Left-Handed, Tablet and 3D

Well, being left-handed I always had a hard time with a tablet and 3D packages due to the lack of practicality to reach for the keyboard shortcuts. Having 3D as a hobby, I had plenty of time to fiddle around the main applications and see how would they would fit with this particularity of mine (that a lot of people share).

I first got myself a Bamboo, which has no buttons, so I still needed to use the keyboard, at least if I still wanted to be reasonably quick doing stuff. At the time the package of my choice was 3ds Max. Quite frankly, it was a terrible experience. The 3ds Max navigation system is just not made for a tablet, is made for a mouse. That said, even though I could keep working with a mouse, as pressure sensitivity doesn’t really matter in 3ds Max, it was always a pain for me having to constantly use the scroll middle mouse button. After some time, I could barely handle an hour pressing the scroll, my finger started to hurt. So I decided to look at Maya.

I immediately found myself in love with Maya, despite the steep learning curve. Mouse or tablet, everything is within the reach of the mouse and a couple of keys combination. Using the tablet was a breeze, as the navigational system works perfectly with a tablet. But I still had a tough run trying to be efficient, as I was still in the same position regarding the keyboard shortcuts.

That’s when I got myself an Wacom Intuos. I figured out that the 6 buttons could be very handy. And they are. I barely touch the keyboards anymore – in fact, I just use it if I need to snap to something. You see, in Maya, the right button plus the use of ctrl, alt, shift and combination among them, gives you access to most of its modelling features. I mapped those keys on my Intuos and boom, I had it all. For an added bonus, I mapped also the space key, so I have all Maya’s menus when I hold the button that is mapped to the space key (plus maximizing the viewport by just pressing it without holding). So basically, here’s what I have configured for Maya in my Wacom Intuos:

1st Top Button – Undo (Ctrl + Z)
2nd Top Button – Viewport Maximizing / Full Menus (Space)
3rd Top Button – Shift

1st Bottom Button – Alt
2nd Bottom Button – Ctrl
3rd Bottom Button – Radial Menu

The touch ring is pretty useless, honestly. But the buttons are essential if you are left-handed.
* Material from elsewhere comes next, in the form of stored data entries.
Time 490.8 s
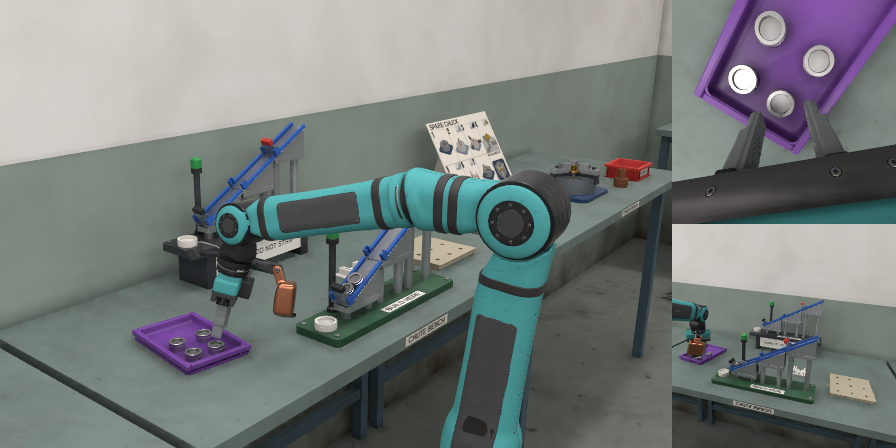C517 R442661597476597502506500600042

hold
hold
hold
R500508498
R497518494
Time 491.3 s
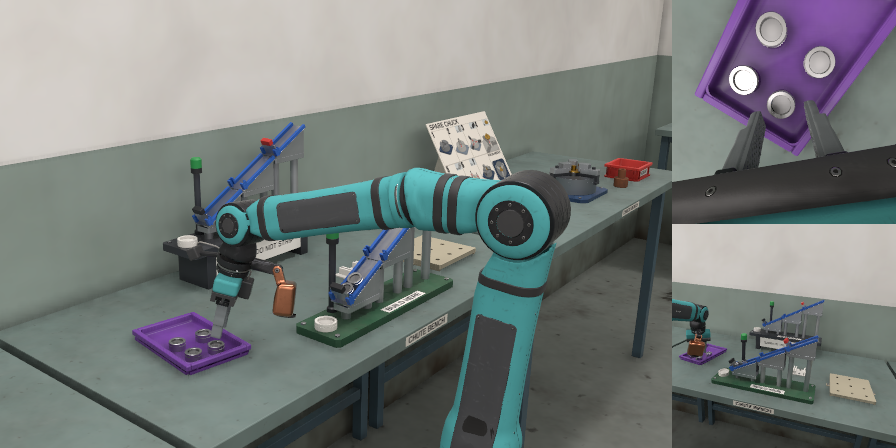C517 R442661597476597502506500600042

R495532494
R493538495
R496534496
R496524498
The Radial Menu, I configured it to have quick access to the Select, Move, Rotate and Scale gizmos. I also configured one the options to Play/Pause media button. So when I have a tutorial being played on VLC (I have 2 monitors), I can quickly pause it without taking my hands off it. And there’s more. Below you can see a screenshot of the radial menu.

Radial Menu

The buttons are very handy in ZBrush as well. I have it pretty much mapped the same for ZBrush, with the exception that instead of having a Right Click mapped button, I instead opted for having a Brush Picker button (b).

If anyone wants my configuration file, feel free to ask.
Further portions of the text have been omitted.